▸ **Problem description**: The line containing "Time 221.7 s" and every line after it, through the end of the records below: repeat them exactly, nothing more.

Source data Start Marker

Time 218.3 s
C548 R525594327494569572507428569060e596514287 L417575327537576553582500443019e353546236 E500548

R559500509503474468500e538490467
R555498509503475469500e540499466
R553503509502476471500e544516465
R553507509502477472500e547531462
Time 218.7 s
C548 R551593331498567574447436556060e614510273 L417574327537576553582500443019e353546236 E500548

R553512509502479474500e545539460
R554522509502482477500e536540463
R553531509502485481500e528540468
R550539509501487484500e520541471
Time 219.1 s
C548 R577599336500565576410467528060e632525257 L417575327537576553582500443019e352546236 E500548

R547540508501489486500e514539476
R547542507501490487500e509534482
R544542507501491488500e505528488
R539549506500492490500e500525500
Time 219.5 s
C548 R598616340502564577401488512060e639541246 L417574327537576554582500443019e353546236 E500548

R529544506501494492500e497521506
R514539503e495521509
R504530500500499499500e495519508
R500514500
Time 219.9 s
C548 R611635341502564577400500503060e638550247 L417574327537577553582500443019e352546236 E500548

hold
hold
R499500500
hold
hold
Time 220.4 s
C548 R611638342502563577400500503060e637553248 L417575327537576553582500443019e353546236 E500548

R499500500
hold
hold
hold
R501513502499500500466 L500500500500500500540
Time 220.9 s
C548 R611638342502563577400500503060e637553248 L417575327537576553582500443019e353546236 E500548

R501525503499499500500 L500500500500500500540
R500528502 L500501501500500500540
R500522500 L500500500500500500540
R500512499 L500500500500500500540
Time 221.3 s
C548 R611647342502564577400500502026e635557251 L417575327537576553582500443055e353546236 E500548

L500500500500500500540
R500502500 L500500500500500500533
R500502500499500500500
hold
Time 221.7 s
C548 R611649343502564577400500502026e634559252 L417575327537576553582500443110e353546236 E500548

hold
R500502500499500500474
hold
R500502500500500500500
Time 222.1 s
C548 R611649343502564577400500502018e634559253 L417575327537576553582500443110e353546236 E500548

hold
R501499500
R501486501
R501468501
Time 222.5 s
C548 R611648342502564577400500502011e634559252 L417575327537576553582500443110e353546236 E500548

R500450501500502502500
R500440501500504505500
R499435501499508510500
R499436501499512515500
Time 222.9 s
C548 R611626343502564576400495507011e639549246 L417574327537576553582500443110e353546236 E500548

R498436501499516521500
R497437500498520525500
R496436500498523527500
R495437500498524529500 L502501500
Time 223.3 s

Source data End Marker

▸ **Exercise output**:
Time 221.7 s
C548 R611649343502564577400500502026e634559252 L417575327537576553582500443110e353546236 E500548

hold
R500502500499500500474
hold
R500502500500500500500
Time 222.1 s
C548 R611649343502564577400500502018e634559253 L417575327537576553582500443110e353546236 E500548

hold
R501499500
R501486501
R501468501
Time 222.5 s
C548 R611648342502564577400500502011e634559252 L417575327537576553582500443110e353546236 E500548

R500450501500502502500
R500440501500504505500
R499435501499508510500
R499436501499512515500
Time 222.9 s
C548 R611626343502564576400495507011e639549246 L417574327537576553582500443110e353546236 E500548

R498436501499516521500
R497437500498520525500
R496436500498523527500
R495437500498524529500 L502501500
Time 223.3 s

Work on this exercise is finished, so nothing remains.